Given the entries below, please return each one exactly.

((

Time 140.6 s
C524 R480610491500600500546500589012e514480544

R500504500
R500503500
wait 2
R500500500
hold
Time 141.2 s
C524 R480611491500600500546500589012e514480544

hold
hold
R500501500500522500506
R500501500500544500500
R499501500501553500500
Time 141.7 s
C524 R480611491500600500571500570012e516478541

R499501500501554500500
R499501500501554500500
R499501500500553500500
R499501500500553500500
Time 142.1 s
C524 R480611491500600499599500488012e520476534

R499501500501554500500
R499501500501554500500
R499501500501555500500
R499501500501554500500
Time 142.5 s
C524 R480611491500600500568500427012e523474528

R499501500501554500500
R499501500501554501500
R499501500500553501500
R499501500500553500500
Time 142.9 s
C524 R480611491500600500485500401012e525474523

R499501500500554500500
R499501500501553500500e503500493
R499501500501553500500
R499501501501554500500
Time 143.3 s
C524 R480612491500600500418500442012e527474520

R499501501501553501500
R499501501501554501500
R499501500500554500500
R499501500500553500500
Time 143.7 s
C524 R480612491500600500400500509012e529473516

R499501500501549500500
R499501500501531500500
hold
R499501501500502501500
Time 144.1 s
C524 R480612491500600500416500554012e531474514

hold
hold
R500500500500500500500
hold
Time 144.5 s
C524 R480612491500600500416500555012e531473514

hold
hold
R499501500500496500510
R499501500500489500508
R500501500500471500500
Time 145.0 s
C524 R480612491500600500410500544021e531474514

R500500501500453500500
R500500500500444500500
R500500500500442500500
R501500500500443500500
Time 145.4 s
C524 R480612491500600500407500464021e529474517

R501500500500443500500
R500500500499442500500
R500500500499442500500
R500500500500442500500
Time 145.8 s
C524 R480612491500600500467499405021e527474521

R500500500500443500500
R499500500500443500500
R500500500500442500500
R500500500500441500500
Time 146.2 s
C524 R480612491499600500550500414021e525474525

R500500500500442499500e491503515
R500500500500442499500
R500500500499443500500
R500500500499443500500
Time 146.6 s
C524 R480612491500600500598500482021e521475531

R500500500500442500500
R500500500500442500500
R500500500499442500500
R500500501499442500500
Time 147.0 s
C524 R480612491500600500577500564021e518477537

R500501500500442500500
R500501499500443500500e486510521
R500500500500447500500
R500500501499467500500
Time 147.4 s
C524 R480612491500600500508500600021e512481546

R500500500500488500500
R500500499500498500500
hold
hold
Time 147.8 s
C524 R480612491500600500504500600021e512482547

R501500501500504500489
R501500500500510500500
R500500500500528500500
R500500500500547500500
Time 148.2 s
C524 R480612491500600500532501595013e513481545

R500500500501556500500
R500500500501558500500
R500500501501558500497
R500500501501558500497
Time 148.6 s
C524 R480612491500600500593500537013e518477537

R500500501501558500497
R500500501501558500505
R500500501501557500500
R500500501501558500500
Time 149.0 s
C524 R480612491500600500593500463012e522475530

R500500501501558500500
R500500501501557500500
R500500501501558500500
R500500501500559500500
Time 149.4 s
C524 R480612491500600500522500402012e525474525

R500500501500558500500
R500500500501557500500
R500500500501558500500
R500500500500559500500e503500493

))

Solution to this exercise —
Time 140.6 s
C524 R480610491500600500546500589012e514480544

R500504500
R500503500
wait 2
R500500500
hold
Time 141.2 s
C524 R480611491500600500546500589012e514480544

hold
hold
R500501500500522500506
R500501500500544500500
R499501500501553500500
Time 141.7 s
C524 R480611491500600500571500570012e516478541

R499501500501554500500
R499501500501554500500
R499501500500553500500
R499501500500553500500
Time 142.1 s
C524 R480611491500600499599500488012e520476534

R499501500501554500500
R499501500501554500500
R499501500501555500500
R499501500501554500500
Time 142.5 s
C524 R480611491500600500568500427012e523474528

R499501500501554500500
R499501500501554501500
R499501500500553501500
R499501500500553500500
Time 142.9 s
C524 R480611491500600500485500401012e525474523

R499501500500554500500
R499501500501553500500e503500493
R499501500501553500500
R499501501501554500500
Time 143.3 s
C524 R480612491500600500418500442012e527474520

R499501501501553501500
R499501501501554501500
R499501500500554500500
R499501500500553500500
Time 143.7 s
C524 R480612491500600500400500509012e529473516

R499501500501549500500
R499501500501531500500
hold
R499501501500502501500
Time 144.1 s
C524 R480612491500600500416500554012e531474514

hold
hold
R500500500500500500500
hold
Time 144.5 s
C524 R480612491500600500416500555012e531473514

hold
hold
R499501500500496500510
R499501500500489500508
R500501500500471500500
Time 145.0 s
C524 R480612491500600500410500544021e531474514

R500500501500453500500
R500500500500444500500
R500500500500442500500
R501500500500443500500
Time 145.4 s
C524 R480612491500600500407500464021e529474517

R501500500500443500500
R500500500499442500500
R500500500499442500500
R500500500500442500500
Time 145.8 s
C524 R480612491500600500467499405021e527474521

R500500500500443500500
R499500500500443500500
R500500500500442500500
R500500500500441500500
Time 146.2 s
C524 R480612491499600500550500414021e525474525

R500500500500442499500e491503515
R500500500500442499500
R500500500499443500500
R500500500499443500500
Time 146.6 s
C524 R480612491500600500598500482021e521475531

R500500500500442500500
R500500500500442500500
R500500500499442500500
R500500501499442500500
Time 147.0 s
C524 R480612491500600500577500564021e518477537

R500501500500442500500
R500501499500443500500e486510521
R500500500500447500500
R500500501499467500500
Time 147.4 s
C524 R480612491500600500508500600021e512481546

R500500500500488500500
R500500499500498500500
hold
hold
Time 147.8 s
C524 R480612491500600500504500600021e512482547

R501500501500504500489
R501500500500510500500
R500500500500528500500
R500500500500547500500
Time 148.2 s
C524 R480612491500600500532501595013e513481545

R500500500501556500500
R500500500501558500500
R500500501501558500497
R500500501501558500497
Time 148.6 s
C524 R480612491500600500593500537013e518477537

R500500501501558500497
R500500501501558500505
R500500501501557500500
R500500501501558500500
Time 149.0 s
C524 R480612491500600500593500463012e522475530

R500500501501558500500
R500500501501557500500
R500500501501558500500
R500500501500559500500
Time 149.4 s
C524 R480612491500600500522500402012e525474525

R500500501500558500500
R500500500501557500500
R500500500501558500500
R500500500500559500500e503500493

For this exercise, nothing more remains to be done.